Par Marie Christine Ménoire, le 5 Octobre 2012 dans JE PRÉPARE L'AVENIR - Je gère mon patrimoine

Donner de la main à la main, sans autre formalité, n'a rien d'illégal. Encore faut-il respecter certaines règles pour que votre geste ne se transforme pas en cadeau empoisonné.

Don manuel : c'est permis

Quoi de plus simple que de donner une somme d'argent ou un bijou..., sans intermédiaire ni formalité, directement de la main à la main. Rien ni personne n'interdit cette pratique. Toutefois, cette simplicité peut s'avérer source d'ennuis si le donateur ne respecte pas un minimum de règles. Ainsi, la validité du don manuel repose sur l'accord des deux parties. Celui qui donne (le donateur) doit le faire sans aucune contrainte et celui qui reçoit le don doit l'accepter en parfaite connaissance de cause, sans y être forcé.
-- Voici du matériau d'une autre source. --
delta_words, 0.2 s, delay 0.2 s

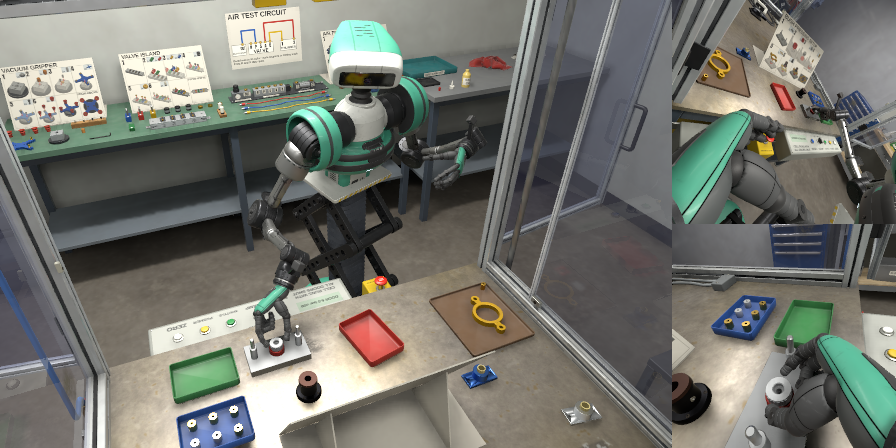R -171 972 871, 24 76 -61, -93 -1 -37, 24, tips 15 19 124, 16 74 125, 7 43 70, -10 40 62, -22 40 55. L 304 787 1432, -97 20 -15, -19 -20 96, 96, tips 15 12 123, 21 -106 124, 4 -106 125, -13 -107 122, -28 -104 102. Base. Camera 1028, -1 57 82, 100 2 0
Le don manuel doit avoir une cause licite (volonté de dédommager quelqu'un qui vous a rendu un service, preuve d'un sentiment d'affection...).

Enfin, il doit être fait dans les limites de la "quotité disponible" (partie du patrimoine dont le donateur peut disposer à sa guise) et ne pas porter atteinte aux droits successoraux des autres héritiers.

Pensez à déclarer votre don manuel

Aucun texte n'oblige le donataire (celui qui reçoit) à révéler l'existence du don au fisc. Mais cela est recommandé.

En effet, l'administration fiscale peut toujours demander l'origine des fonds qui lui ont permis de réaliser telle opération ou tel placement. D'autre part, vis-à-vis des héritiers, cela évitera tout malentendu lors de l'ouverture de la succession.

Les droits de donation sont calculés sur la valeur des biens au moment de la déclaration.

Comme pour toute donation, vous bénéficiez d'un abattement dont le montant varie selon le lien de parenté entre le donateur et le donataire. Vous pouvez ainsi donner, sans payer de droits :

  • jusqu'à 156 974 euros à chacun de vos enfants
  • jusqu'à 31 395 euros par petit-enfant,
  • jusqu'à 5 232 euros par arrière-petit-enfant.

Don manuel n'est pas présent d'usage

Qui n'a pas reçu (ou fait) un petit geste lors d'un anniversaire, d'une réussite à un examen, d'un mariage...

S'agit-il alors d'un don manuel ou d'un présent d'usage ? Il est fréquent de confondre ces deux notions. Or, elles n'ont pas grand chose en commun.

Le présent d'usage est un cadeau dont la valeur est en relation avec le train de vie et les capacités financières de celui qui le fait.

Le présent d'usage n'est pas "rapportable" à la succession du donateur, c'est-à-dire qu'il n'en sera pas tenu compte lors de l'ouverture de la succession et de la répartition du patrimoine entre les héritiers.

Autre différence avec le don manuel, le présent d'usage n'est pas soumis à droits de donation en raison de la modicité de la somme ou de la valeur du bien donné par ce biais.